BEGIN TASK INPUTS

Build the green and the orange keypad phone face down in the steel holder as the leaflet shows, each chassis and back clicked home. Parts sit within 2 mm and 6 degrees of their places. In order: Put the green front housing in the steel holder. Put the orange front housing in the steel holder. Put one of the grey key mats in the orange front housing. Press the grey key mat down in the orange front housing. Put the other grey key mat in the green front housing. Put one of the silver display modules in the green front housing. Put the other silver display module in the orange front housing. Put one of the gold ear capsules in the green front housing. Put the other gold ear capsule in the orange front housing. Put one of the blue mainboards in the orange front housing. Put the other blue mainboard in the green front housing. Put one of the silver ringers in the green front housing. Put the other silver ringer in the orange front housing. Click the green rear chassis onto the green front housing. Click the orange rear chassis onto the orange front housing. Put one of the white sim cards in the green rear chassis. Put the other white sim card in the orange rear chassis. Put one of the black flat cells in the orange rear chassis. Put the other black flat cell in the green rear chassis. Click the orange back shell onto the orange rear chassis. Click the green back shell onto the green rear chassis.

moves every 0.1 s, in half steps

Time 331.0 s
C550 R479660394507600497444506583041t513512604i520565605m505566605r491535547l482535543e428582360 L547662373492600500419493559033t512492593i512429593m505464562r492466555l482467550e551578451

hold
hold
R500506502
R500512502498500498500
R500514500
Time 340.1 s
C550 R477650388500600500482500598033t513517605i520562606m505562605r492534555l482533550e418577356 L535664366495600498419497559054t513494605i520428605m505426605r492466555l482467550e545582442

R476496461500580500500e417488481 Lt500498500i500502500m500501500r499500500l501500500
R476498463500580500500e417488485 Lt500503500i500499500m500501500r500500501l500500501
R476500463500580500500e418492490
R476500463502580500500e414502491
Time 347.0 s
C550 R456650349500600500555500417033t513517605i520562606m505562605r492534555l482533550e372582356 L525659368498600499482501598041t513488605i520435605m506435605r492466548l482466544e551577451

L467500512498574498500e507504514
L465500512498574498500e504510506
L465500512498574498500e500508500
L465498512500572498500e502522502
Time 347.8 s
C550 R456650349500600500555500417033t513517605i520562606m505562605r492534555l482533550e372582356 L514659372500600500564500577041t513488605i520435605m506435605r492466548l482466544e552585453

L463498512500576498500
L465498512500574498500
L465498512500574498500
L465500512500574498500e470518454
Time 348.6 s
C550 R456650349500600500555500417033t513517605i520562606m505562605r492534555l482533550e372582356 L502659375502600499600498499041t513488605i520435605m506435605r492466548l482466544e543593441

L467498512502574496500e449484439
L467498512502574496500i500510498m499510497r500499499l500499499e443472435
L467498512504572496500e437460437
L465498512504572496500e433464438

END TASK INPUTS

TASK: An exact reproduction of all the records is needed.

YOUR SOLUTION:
Build the green and the orange keypad phone face down in the steel holder as the leaflet shows, each chassis and back clicked home. Parts sit within 2 mm and 6 degrees of their places. In order: Put the green front housing in the steel holder. Put the orange front housing in the steel holder. Put one of the grey key mats in the orange front housing. Press the grey key mat down in the orange front housing. Put the other grey key mat in the green front housing. Put one of the silver display modules in the green front housing. Put the other silver display module in the orange front housing. Put one of the gold ear capsules in the green front housing. Put the other gold ear capsule in the orange front housing. Put one of the blue mainboards in the orange front housing. Put the other blue mainboard in the green front housing. Put one of the silver ringers in the green front housing. Put the other silver ringer in the orange front housing. Click the green rear chassis onto the green front housing. Click the orange rear chassis onto the orange front housing. Put one of the white sim cards in the green rear chassis. Put the other white sim card in the orange rear chassis. Put one of the black flat cells in the orange rear chassis. Put the other black flat cell in the green rear chassis. Click the orange back shell onto the orange rear chassis. Click the green back shell onto the green rear chassis.

moves every 0.1 s, in half steps

Time 331.0 s
C550 R479660394507600497444506583041t513512604i520565605m505566605r491535547l482535543e428582360 L547662373492600500419493559033t512492593i512429593m505464562r492466555l482467550e551578451

hold
hold
R500506502
R500512502498500498500
R500514500
Time 340.1 s
C550 R477650388500600500482500598033t513517605i520562606m505562605r492534555l482533550e418577356 L535664366495600498419497559054t513494605i520428605m505426605r492466555l482467550e545582442

R476496461500580500500e417488481 Lt500498500i500502500m500501500r499500500l501500500
R476498463500580500500e417488485 Lt500503500i500499500m500501500r500500501l500500501
R476500463500580500500e418492490
R476500463502580500500e414502491
Time 347.0 s
C550 R456650349500600500555500417033t513517605i520562606m505562605r492534555l482533550e372582356 L525659368498600499482501598041t513488605i520435605m506435605r492466548l482466544e551577451

L467500512498574498500e507504514
L465500512498574498500e504510506
L465500512498574498500e500508500
L465498512500572498500e502522502
Time 347.8 s
C550 R456650349500600500555500417033t513517605i520562606m505562605r492534555l482533550e372582356 L514659372500600500564500577041t513488605i520435605m506435605r492466548l482466544e552585453

L463498512500576498500
L465498512500574498500
L465498512500574498500
L465500512500574498500e470518454
Time 348.6 s
C550 R456650349500600500555500417033t513517605i520562606m505562605r492534555l482533550e372582356 L502659375502600499600498499041t513488605i520435605m506435605r492466548l482466544e543593441

L467498512502574496500e449484439
L467498512502574496500i500510498m499510497r500499499l500499499e443472435
L467498512504572496500e437460437
L465498512504572496500e433464438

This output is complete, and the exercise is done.